Wednesday, January 21, 2004
Powerchip Semiconductor of Taiwan will be the next entrant to the booming NAND flash memory market.
"We have partners in the U.S. and Taiwan with which we're developing a product which will be sold under our own name later this year," a Powerchip spokesman told Electronics Weekly. Powerchip would not comment on who its partner companies are or on whether the technology used would be the floating gate approach of Toshiba/SanDisk, Samsung Electronics, STMicroelectronics/Hynix and Renesas Technology, or the metal nitride oxide semiconductor (MNOS) approach of Saifun, Infineon Technologies and AMD.
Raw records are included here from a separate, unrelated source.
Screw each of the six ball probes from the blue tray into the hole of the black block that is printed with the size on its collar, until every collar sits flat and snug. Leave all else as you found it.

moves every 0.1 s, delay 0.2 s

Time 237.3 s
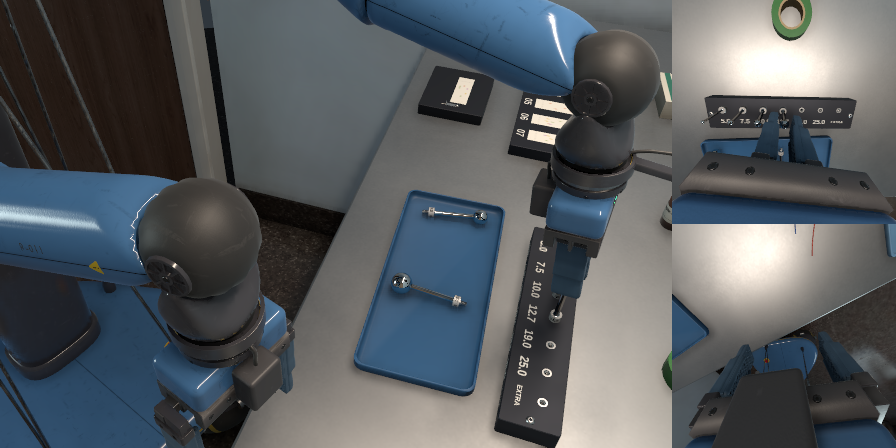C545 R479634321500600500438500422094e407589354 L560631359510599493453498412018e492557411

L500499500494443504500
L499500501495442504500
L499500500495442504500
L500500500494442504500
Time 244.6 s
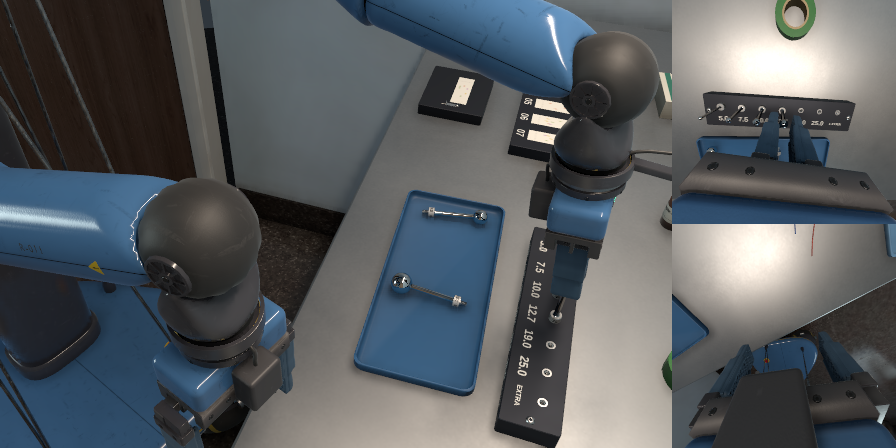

However, the spokesman emphasized: "Our product will have nothing to do with Renesas." Powerchip has a foundry agreement with Renesas under which it will start producing 1Gbit NAND flash in Q3 using the assist-gate AND technology developed by Hitachi and Mitsubishi Electric which merged most of their semiconductor operations into Renesas. Mitsubishi Electric set up Powerchip in 1998 as a joint venture with Taiwan's Umax-Elite.
NAND flash was the fastest growing chip product in 2003 increasing revenues by more than 40 percent. Gartner Dataquest forecasts 2004 growth of 30 percent from $3.36 billion to $4.4 billion. In 2006, predicts iSuppli, the NAND market will top $11.5 billion.